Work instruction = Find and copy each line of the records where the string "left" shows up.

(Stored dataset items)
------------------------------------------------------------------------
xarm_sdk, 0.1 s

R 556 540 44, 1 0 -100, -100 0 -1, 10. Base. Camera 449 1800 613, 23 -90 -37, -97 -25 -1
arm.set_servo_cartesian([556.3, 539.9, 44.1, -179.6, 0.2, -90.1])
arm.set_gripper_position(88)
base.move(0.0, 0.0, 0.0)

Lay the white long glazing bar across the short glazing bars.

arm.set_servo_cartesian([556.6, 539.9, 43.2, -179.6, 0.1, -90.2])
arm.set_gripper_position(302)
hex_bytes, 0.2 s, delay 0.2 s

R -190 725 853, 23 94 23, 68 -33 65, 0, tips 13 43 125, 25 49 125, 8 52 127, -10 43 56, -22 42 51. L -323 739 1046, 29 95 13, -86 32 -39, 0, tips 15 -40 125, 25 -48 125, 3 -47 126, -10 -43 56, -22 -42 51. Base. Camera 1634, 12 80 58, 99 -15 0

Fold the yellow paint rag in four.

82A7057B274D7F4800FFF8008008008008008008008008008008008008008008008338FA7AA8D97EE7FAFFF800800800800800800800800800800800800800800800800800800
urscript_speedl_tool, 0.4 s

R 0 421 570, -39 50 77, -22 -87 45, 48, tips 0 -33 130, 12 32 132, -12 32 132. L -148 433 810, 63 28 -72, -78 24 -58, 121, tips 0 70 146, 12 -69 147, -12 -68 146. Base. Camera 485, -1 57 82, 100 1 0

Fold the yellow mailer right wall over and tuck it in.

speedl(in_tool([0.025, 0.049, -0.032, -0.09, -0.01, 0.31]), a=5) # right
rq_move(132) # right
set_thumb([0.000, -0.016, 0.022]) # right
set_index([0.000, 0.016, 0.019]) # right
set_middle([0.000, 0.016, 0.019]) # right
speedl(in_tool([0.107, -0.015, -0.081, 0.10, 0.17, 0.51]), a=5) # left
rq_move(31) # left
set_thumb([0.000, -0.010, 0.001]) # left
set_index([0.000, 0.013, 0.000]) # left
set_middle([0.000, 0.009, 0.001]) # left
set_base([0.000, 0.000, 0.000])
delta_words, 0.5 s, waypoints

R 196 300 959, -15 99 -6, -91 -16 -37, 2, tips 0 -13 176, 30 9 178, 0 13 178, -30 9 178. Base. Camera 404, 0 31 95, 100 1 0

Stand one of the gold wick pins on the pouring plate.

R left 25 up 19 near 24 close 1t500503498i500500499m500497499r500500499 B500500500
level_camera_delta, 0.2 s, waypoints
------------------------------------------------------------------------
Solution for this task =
speedl(in_tool([0.107, -0.015, -0.081, 0.10, 0.17, 0.51]), a=5) # left
rq_move(31) # left
set_thumb([0.000, -0.010, 0.001]) # left
set_index([0.000, 0.013, 0.000]) # left
set_middle([0.000, 0.009, 0.001]) # left
R left 25 up 19 near 24 close 1t500503498i500500499m500497499r500500499 B500500500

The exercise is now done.